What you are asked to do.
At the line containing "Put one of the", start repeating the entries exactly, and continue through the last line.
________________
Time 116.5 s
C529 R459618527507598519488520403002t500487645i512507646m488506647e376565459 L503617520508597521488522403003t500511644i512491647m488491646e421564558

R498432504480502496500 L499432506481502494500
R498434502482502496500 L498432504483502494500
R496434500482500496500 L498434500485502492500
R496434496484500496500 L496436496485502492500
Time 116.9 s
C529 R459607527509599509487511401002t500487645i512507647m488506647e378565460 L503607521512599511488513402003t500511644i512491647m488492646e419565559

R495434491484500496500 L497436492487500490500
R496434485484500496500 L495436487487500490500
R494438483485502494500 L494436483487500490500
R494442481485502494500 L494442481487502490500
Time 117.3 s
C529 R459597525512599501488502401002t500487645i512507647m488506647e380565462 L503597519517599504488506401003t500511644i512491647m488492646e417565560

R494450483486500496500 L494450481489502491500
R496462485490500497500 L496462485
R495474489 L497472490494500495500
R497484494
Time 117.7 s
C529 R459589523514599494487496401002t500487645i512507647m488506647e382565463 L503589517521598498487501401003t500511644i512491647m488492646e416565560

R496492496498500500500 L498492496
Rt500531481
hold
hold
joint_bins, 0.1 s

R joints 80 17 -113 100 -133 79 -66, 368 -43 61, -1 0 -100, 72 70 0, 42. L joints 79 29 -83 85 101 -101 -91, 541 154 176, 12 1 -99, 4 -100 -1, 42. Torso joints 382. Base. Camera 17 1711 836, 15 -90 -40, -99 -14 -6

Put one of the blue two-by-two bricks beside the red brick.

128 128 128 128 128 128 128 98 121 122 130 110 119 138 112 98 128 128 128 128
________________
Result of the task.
Put one of the blue two-by-two bricks beside the red brick.

128 128 128 128 128 128 128 98 121 122 130 110 119 138 112 98 128 128 128 128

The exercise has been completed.